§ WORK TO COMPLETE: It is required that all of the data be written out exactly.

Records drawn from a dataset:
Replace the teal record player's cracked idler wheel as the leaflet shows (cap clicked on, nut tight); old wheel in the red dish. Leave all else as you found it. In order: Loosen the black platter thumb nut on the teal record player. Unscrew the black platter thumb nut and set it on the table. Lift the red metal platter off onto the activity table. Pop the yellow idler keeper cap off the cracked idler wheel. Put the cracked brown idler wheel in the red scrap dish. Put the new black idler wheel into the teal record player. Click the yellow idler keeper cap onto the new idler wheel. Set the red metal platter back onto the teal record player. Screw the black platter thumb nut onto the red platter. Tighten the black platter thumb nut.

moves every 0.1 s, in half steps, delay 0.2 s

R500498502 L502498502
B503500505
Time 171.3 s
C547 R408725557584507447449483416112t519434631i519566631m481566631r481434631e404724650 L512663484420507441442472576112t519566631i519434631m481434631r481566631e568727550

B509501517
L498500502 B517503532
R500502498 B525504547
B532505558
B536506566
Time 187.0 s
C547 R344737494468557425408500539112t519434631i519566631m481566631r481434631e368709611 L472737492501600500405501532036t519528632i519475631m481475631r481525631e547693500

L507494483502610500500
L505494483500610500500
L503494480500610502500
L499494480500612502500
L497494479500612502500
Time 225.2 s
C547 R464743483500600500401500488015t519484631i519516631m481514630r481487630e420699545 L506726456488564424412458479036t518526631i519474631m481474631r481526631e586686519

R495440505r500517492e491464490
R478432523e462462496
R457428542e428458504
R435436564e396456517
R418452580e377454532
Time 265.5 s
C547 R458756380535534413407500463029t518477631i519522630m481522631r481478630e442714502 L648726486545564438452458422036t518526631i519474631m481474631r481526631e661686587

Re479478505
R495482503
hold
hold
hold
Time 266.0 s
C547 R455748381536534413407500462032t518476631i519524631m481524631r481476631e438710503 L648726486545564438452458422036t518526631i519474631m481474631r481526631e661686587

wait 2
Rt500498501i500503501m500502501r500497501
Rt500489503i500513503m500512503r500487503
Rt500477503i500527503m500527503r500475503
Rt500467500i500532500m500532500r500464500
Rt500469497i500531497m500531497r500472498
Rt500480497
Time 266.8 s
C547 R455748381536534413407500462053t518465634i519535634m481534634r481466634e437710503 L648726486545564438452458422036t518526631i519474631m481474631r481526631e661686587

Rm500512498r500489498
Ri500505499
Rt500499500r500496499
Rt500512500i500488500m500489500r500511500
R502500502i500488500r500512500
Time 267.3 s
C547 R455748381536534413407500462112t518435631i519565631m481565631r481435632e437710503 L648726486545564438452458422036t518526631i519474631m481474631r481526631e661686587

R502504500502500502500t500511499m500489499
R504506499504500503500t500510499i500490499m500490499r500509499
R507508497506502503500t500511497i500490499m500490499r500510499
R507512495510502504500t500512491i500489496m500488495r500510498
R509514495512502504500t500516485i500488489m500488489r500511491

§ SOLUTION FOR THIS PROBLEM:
Replace the teal record player's cracked idler wheel as the leaflet shows (cap clicked on, nut tight); old wheel in the red dish. Leave all else as you found it. In order: Loosen the black platter thumb nut on the teal record player. Unscrew the black platter thumb nut and set it on the table. Lift the red metal platter off onto the activity table. Pop the yellow idler keeper cap off the cracked idler wheel. Put the cracked brown idler wheel in the red scrap dish. Put the new black idler wheel into the teal record player. Click the yellow idler keeper cap onto the new idler wheel. Set the red metal platter back onto the teal record player. Screw the black platter thumb nut onto the red platter. Tighten the black platter thumb nut.

moves every 0.1 s, in half steps, delay 0.2 s

R500498502 L502498502
B503500505
Time 171.3 s
C547 R408725557584507447449483416112t519434631i519566631m481566631r481434631e404724650 L512663484420507441442472576112t519566631i519434631m481434631r481566631e568727550

B509501517
L498500502 B517503532
R500502498 B525504547
B532505558
B536506566
Time 187.0 s
C547 R344737494468557425408500539112t519434631i519566631m481566631r481434631e368709611 L472737492501600500405501532036t519528632i519475631m481475631r481525631e547693500

L507494483502610500500
L505494483500610500500
L503494480500610502500
L499494480500612502500
L497494479500612502500
Time 225.2 s
C547 R464743483500600500401500488015t519484631i519516631m481514630r481487630e420699545 L506726456488564424412458479036t518526631i519474631m481474631r481526631e586686519

R495440505r500517492e491464490
R478432523e462462496
R457428542e428458504
R435436564e396456517
R418452580e377454532
Time 265.5 s
C547 R458756380535534413407500463029t518477631i519522630m481522631r481478630e442714502 L648726486545564438452458422036t518526631i519474631m481474631r481526631e661686587

Re479478505
R495482503
hold
hold
hold
Time 266.0 s
C547 R455748381536534413407500462032t518476631i519524631m481524631r481476631e438710503 L648726486545564438452458422036t518526631i519474631m481474631r481526631e661686587

wait 2
Rt500498501i500503501m500502501r500497501
Rt500489503i500513503m500512503r500487503
Rt500477503i500527503m500527503r500475503
Rt500467500i500532500m500532500r500464500
Rt500469497i500531497m500531497r500472498
Rt500480497
Time 266.8 s
C547 R455748381536534413407500462053t518465634i519535634m481534634r481466634e437710503 L648726486545564438452458422036t518526631i519474631m481474631r481526631e661686587

Rm500512498r500489498
Ri500505499
Rt500499500r500496499
Rt500512500i500488500m500489500r500511500
R502500502i500488500r500512500
Time 267.3 s
C547 R455748381536534413407500462112t518435631i519565631m481565631r481435632e437710503 L648726486545564438452458422036t518526631i519474631m481474631r481526631e661686587

R502504500502500502500t500511499m500489499
R504506499504500503500t500510499i500490499m500490499r500509499
R507508497506502503500t500511497i500490499m500490499r500510499
R507512495510502504500t500512491i500489496m500488495r500510498
R509514495512502504500t500516485i500488489m500488489r500511491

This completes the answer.